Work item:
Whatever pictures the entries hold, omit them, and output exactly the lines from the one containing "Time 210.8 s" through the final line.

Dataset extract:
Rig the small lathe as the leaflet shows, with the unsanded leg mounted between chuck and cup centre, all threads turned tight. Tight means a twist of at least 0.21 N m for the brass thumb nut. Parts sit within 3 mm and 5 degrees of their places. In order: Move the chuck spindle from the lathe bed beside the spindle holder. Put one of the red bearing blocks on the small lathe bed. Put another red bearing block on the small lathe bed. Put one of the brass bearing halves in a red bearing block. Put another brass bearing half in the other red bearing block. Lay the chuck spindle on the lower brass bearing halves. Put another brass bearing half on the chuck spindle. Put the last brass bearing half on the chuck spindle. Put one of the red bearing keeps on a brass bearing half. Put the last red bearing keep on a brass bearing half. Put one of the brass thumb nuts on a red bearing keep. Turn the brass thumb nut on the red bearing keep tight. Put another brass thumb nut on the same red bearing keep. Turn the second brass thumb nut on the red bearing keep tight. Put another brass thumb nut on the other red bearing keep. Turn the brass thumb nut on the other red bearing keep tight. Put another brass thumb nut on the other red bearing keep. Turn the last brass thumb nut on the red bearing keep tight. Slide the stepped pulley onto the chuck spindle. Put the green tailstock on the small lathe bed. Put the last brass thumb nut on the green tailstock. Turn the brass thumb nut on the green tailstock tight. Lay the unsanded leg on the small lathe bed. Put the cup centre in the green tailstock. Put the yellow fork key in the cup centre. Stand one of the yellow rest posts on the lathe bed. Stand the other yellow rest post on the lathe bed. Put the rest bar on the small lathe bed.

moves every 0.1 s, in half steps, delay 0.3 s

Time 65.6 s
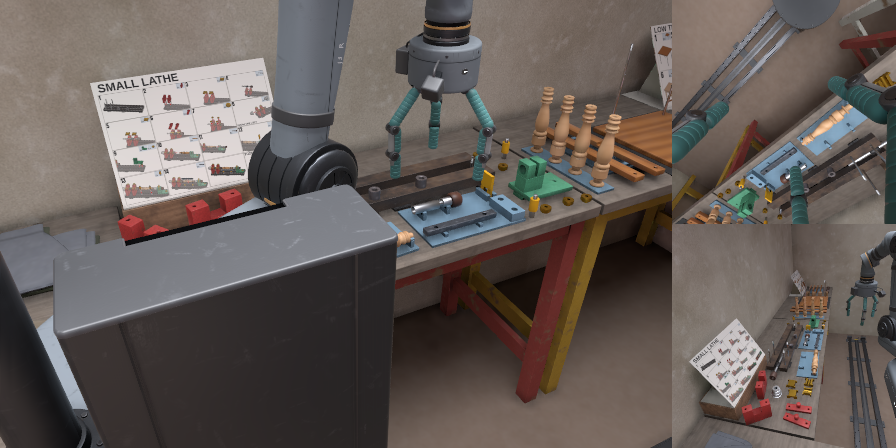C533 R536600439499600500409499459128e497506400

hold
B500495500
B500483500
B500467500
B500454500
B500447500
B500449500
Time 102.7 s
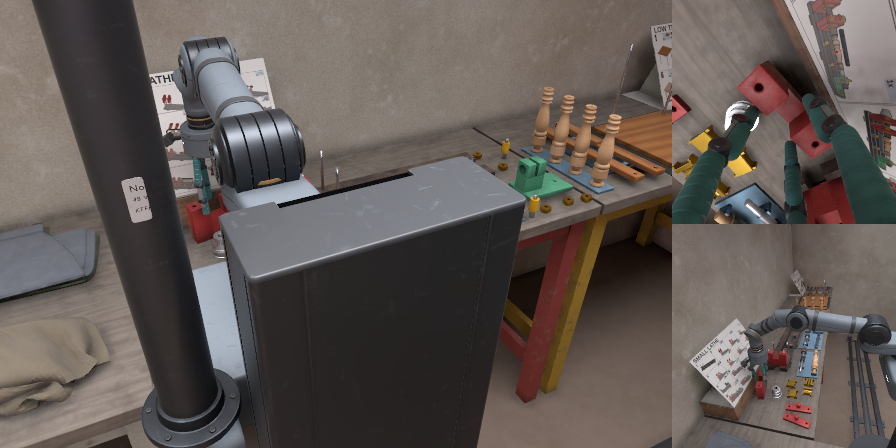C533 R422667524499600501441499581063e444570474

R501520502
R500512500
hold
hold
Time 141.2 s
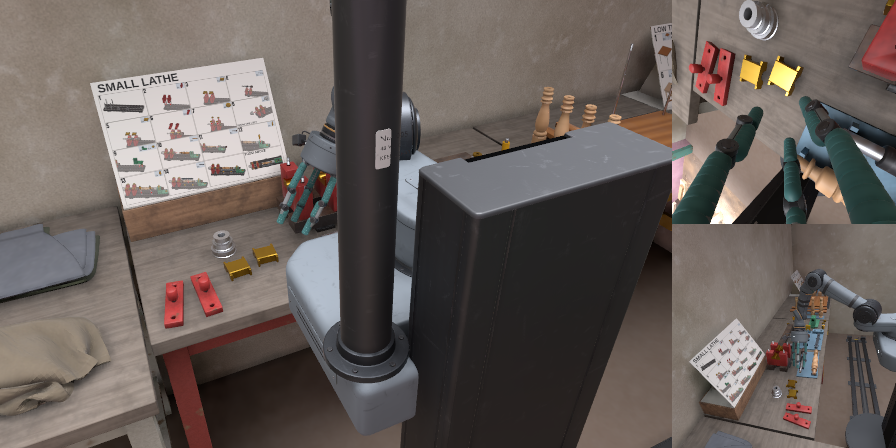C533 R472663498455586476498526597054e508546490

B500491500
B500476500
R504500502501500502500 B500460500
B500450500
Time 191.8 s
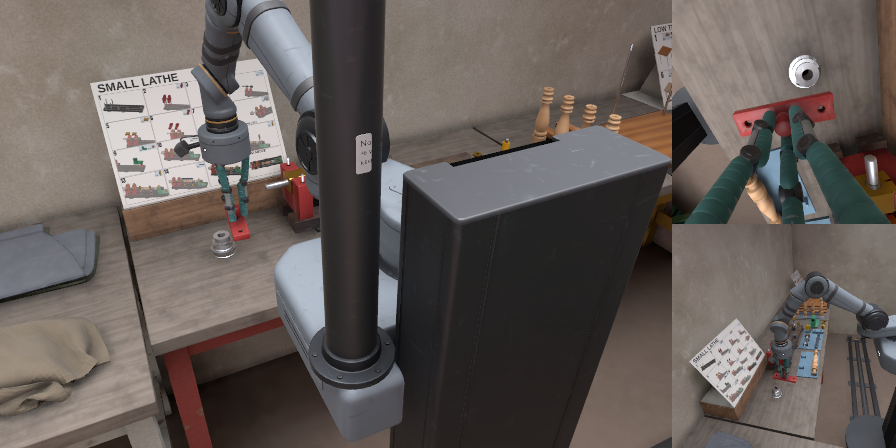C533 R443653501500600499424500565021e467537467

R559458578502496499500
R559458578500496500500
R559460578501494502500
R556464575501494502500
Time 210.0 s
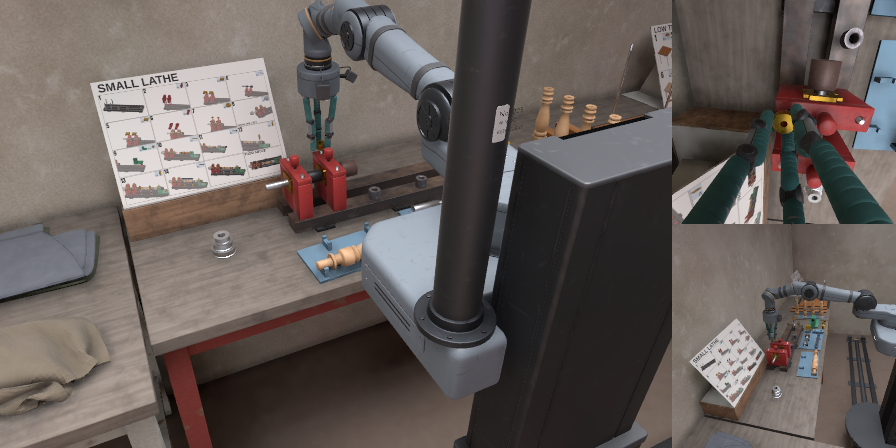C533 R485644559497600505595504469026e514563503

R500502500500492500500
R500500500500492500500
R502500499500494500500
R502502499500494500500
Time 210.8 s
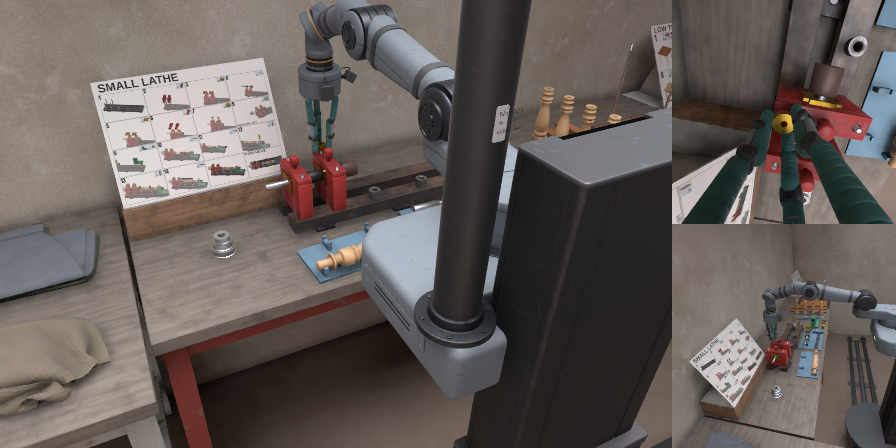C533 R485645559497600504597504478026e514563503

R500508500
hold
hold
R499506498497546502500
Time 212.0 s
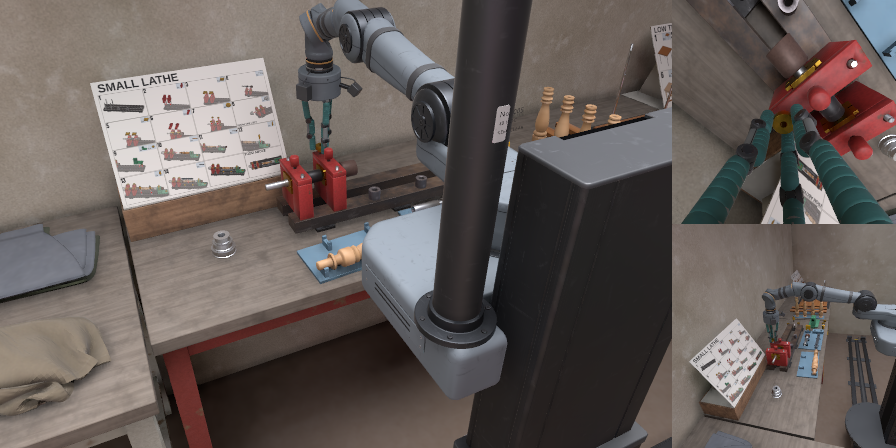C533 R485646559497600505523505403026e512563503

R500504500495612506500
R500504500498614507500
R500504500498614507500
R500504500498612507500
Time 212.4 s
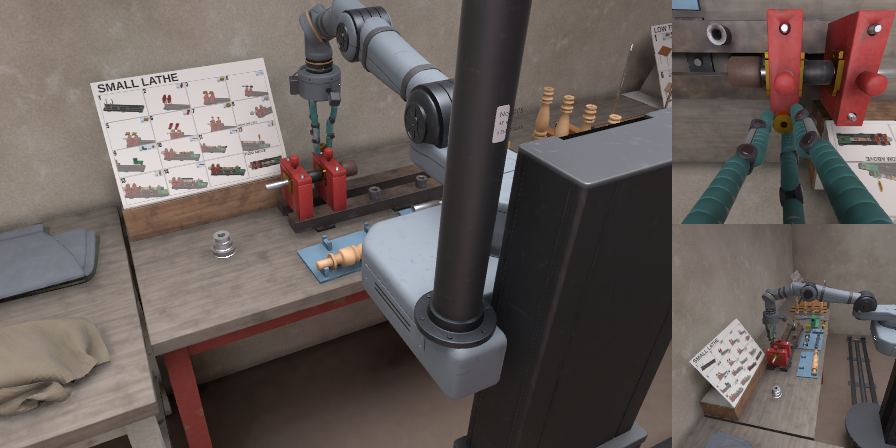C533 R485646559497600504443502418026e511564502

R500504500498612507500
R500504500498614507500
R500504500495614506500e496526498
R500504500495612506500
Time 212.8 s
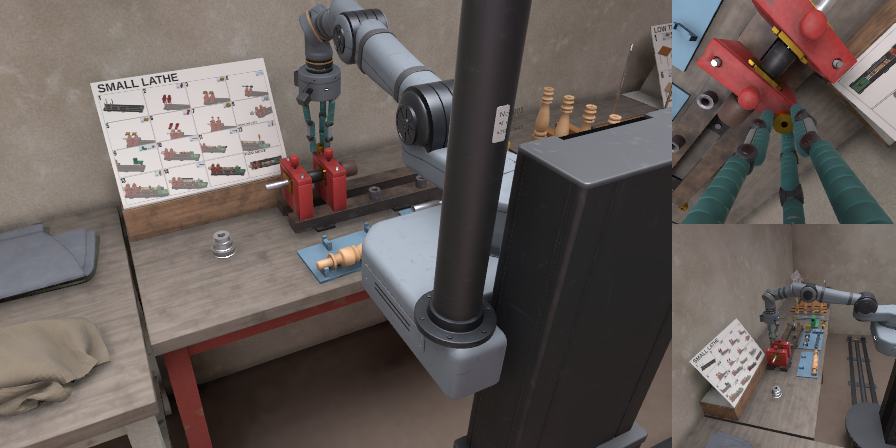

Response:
Time 210.8 s
C533 R485645559497600504597504478026e514563503

R500508500
hold
hold
R499506498497546502500
Time 212.0 s
C533 R485646559497600505523505403026e512563503

R500504500495612506500
R500504500498614507500
R500504500498614507500
R500504500498612507500
Time 212.4 s
C533 R485646559497600504443502418026e511564502

R500504500498612507500
R500504500498614507500
R500504500495614506500e496526498
R500504500495612506500
Time 212.8 s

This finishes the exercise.